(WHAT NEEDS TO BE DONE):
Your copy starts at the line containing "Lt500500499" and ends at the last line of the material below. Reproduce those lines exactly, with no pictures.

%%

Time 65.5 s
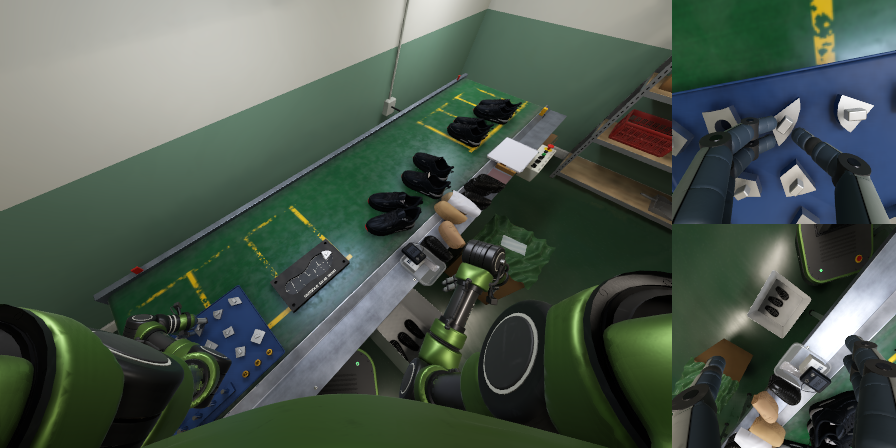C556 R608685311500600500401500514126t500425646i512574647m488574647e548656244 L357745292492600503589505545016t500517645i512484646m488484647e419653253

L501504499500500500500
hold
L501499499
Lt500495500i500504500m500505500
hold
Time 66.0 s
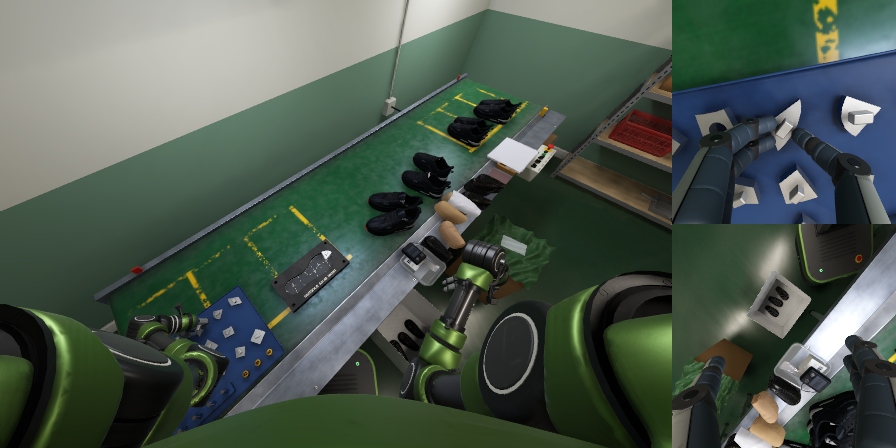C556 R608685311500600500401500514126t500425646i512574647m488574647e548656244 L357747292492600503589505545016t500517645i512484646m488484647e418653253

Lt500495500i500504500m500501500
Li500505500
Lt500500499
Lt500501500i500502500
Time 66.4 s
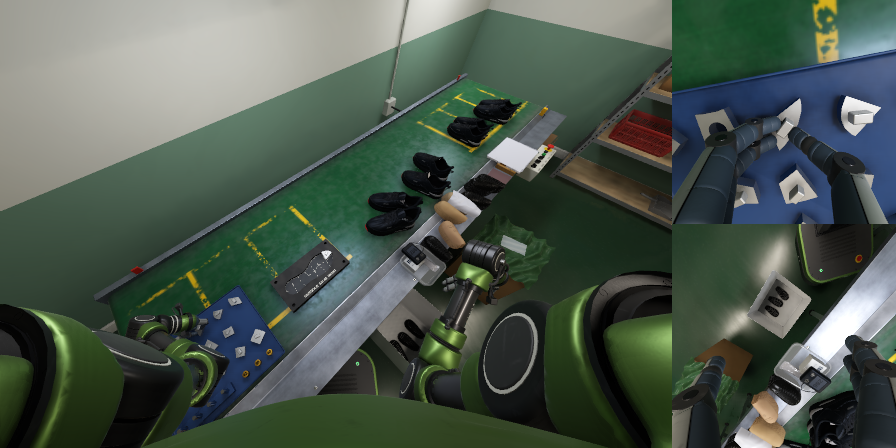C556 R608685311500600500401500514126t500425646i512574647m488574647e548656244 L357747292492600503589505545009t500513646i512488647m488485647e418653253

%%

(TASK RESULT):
Lt500500499
Lt500501500i500502500
Time 66.4 s
C556 R608685311500600500401500514126t500425646i512574647m488574647e548656244 L357747292492600503589505545009t500513646i512488647m488485647e418653253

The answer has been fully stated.